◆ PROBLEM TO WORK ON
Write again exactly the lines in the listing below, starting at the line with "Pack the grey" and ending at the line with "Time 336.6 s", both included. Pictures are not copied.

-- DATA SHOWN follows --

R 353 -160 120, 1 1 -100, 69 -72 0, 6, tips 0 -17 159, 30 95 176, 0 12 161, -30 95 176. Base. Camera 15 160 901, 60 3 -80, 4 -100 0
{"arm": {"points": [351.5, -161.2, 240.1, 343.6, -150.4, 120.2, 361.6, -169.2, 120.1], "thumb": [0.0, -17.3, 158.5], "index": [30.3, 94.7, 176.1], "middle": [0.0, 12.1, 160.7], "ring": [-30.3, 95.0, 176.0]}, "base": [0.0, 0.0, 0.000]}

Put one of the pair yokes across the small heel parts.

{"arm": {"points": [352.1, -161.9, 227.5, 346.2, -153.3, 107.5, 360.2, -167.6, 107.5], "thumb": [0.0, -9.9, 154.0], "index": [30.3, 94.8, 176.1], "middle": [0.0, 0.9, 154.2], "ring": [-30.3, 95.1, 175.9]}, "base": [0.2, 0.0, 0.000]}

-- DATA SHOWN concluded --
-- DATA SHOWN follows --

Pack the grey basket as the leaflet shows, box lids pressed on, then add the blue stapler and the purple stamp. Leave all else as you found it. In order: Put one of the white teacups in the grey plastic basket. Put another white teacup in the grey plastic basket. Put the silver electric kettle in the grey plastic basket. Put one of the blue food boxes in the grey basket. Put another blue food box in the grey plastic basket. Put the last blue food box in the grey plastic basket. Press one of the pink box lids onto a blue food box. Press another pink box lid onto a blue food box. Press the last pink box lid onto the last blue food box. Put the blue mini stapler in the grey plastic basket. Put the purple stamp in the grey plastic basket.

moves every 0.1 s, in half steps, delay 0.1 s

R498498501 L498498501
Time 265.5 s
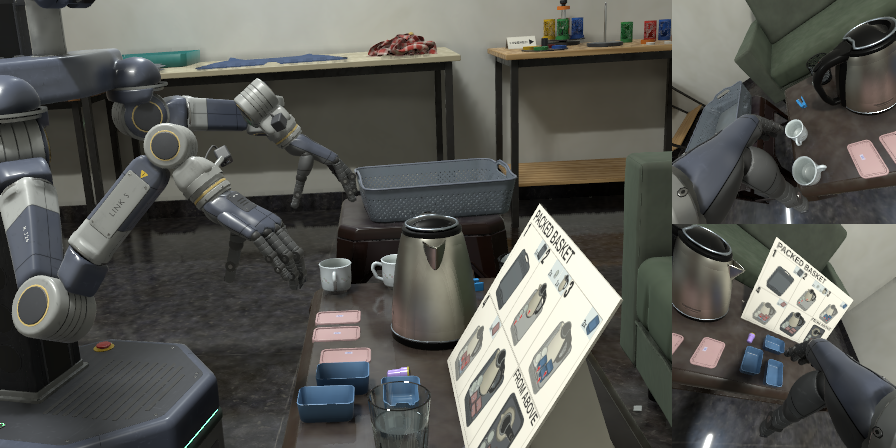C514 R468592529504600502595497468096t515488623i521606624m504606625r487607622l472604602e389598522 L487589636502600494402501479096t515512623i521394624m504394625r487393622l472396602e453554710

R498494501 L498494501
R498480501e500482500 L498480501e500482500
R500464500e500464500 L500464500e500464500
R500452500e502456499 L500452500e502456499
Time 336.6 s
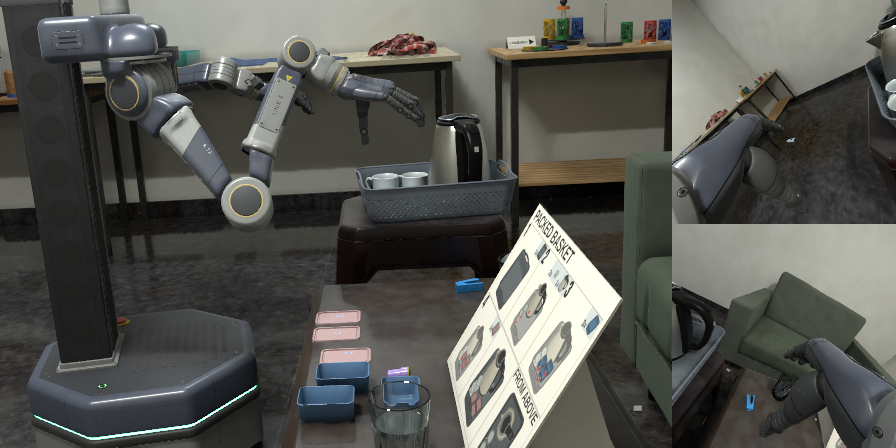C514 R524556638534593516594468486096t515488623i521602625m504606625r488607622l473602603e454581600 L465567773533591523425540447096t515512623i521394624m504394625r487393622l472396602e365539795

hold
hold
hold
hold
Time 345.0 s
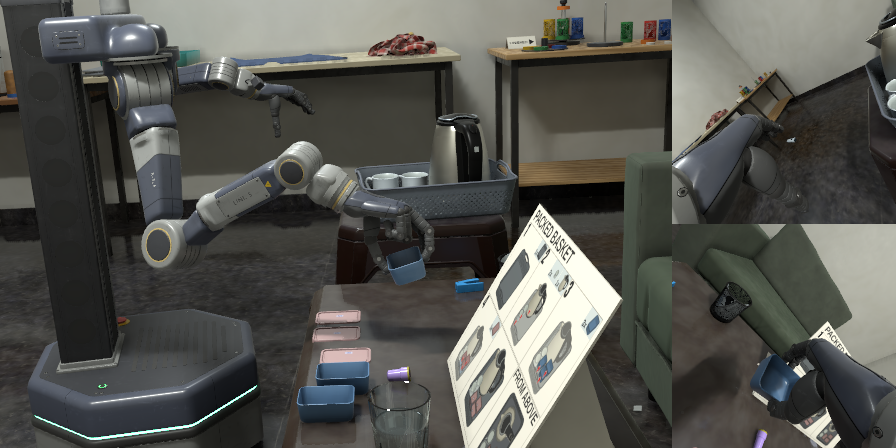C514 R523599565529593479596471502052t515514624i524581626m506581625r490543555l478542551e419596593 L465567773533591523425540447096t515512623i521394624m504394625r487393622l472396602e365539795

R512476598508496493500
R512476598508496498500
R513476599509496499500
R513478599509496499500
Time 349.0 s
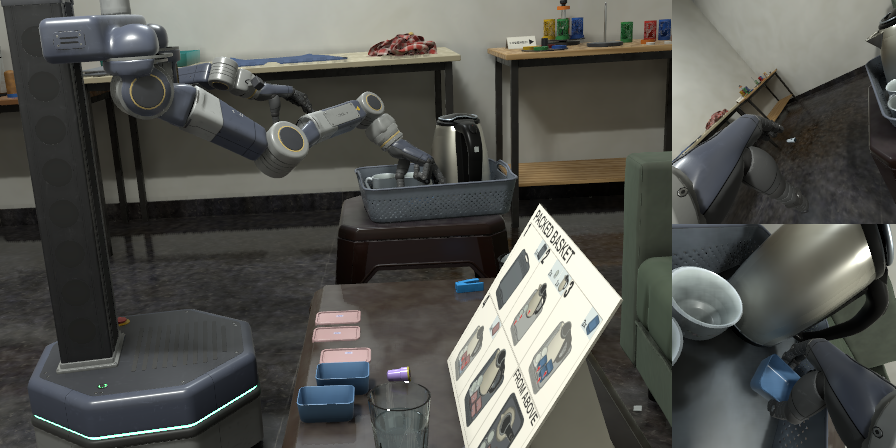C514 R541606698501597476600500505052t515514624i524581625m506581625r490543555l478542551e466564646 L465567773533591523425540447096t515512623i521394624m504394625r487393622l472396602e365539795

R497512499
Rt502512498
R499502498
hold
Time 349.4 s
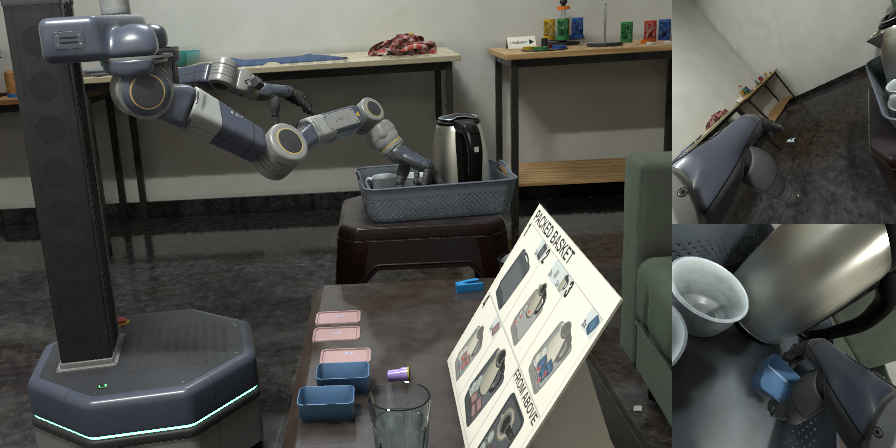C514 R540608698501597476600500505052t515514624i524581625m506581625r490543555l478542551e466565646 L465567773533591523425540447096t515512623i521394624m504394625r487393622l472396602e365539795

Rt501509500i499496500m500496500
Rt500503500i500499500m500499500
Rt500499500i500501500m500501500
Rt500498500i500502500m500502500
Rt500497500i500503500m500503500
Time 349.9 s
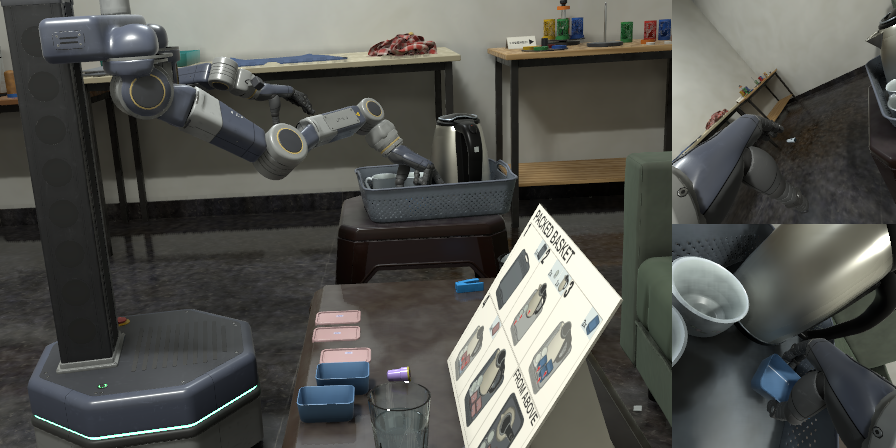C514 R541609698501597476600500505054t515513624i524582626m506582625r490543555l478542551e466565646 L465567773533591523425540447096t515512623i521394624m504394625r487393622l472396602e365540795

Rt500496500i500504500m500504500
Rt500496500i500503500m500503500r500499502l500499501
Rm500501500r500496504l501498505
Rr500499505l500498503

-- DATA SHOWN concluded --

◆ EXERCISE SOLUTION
Pack the grey basket as the leaflet shows, box lids pressed on, then add the blue stapler and the purple stamp. Leave all else as you found it. In order: Put one of the white teacups in the grey plastic basket. Put another white teacup in the grey plastic basket. Put the silver electric kettle in the grey plastic basket. Put one of the blue food boxes in the grey basket. Put another blue food box in the grey plastic basket. Put the last blue food box in the grey plastic basket. Press one of the pink box lids onto a blue food box. Press another pink box lid onto a blue food box. Press the last pink box lid onto the last blue food box. Put the blue mini stapler in the grey plastic basket. Put the purple stamp in the grey plastic basket.

moves every 0.1 s, in half steps, delay 0.1 s

R498498501 L498498501
Time 265.5 s
C514 R468592529504600502595497468096t515488623i521606624m504606625r487607622l472604602e389598522 L487589636502600494402501479096t515512623i521394624m504394625r487393622l472396602e453554710

R498494501 L498494501
R498480501e500482500 L498480501e500482500
R500464500e500464500 L500464500e500464500
R500452500e502456499 L500452500e502456499
Time 336.6 s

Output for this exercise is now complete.